В общем, пошумели-пошумели и приняли соломоново решение — утвердить и доработать. Хотя везде попроще к этому относятся, зачем копья впустую ломать?
Ануфриев
Григорий сперва чуть не сорвался, не наговорил колкостей. Нечего лезть туда, куда не следует. Но спросил только:
— Кто же такие сведения про меня раскопал?
— Да тут… да там, — заволновался пухлощекий, грузненький и маленький Ануфриев. — Я сам видел. Случай помог, совпадение… Домой я на автобусе езжу, как раз мимо быткомбината. Смотрю: у подъезда в одиночестве. Холодно, воротник трубой, пар изо рта.
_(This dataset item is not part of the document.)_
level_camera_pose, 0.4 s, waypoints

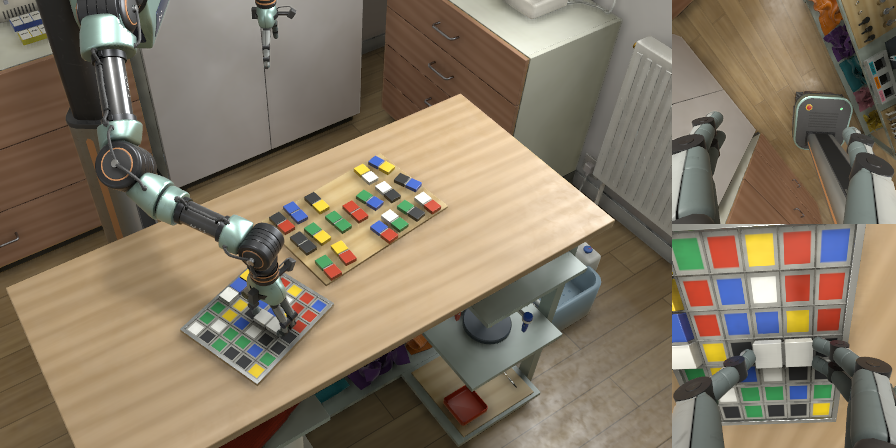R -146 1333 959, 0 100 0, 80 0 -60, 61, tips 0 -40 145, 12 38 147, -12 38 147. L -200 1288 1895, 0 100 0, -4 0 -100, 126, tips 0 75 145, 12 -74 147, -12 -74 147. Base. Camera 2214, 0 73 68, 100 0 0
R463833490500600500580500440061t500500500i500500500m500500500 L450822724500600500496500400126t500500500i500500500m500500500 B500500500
Разок проезжаю, второй, третий… А потом вместе с Зоей увидел… Еще по институту ее знаю. Нет, лично мы не знакомы, а так… На очень хорошем счету была…
— Меня как-то это не интересует, — равнодушно заметил Григорий, хотя его, конечно, интересовало все, что касалось Зои.
— К слову ведь пришлось, — не то, оправдываясь, не то, обижаясь, проговорил Ануфриев. — Чтоб объяснить…
— Ладно, я передам, пусть сама решает, — Григорий поднялся, считая, что разговор окончен. Но Ануфриев остался сидеть, плотно прижавшись спиной к стене и о чем-то задумавшись.
Хорошо молчится с друзьями, когда вместе — как один, но если между людьми мало общего — молчание невыносимо тягостно.
— Я слушаю вас, Николай Петрович, — четко, и резко произнес Григорий, соблюдая необходимую официальность.
Ануфриев встрепенулся, обвел его жидковатыми голубыми глазами, словно удивился, зачем понадобилось нарушать тишину.
— Устаю, — доверительным голосом заговорил он, — поверите, устаю. Раньше мастером, бывало, мотаешься, мотаешься, а все ничего, свеженький, как огурчик. Да вы-то помните, рядышком ведь работали. Сейчас же, — он тяжело вздохнул, — и текучки вроде поменьше, и сил не убавилось, а к вечеру, точно яйцо выпитое, ткни — одна скорлупа. Видно, не объем работы нас изнуряет, а напряжение, с которым она выполняется. Я как-то читал…
— …почему прежде короли уставали? — спросил Григорий.
— Нет, не о том… А почему?
— Золота у них было много и короны делались тяжелые, такие, что шеи трещали… от напряжения. Еле до постели короли добирались, — сказал Григорий и пожалел, что сказал. Жалко ему стало Ануфриева. Человек душу раскрывает, с добром идет, а он все куражится, укусить норовит.
Благо, Ануфриев или не понял намека, или сделал вид, что не понял.
— Ну, это нам не грозит, — кисловато улыбнулся он и махнул рукой: к чему, дескать, нелепые сравнения?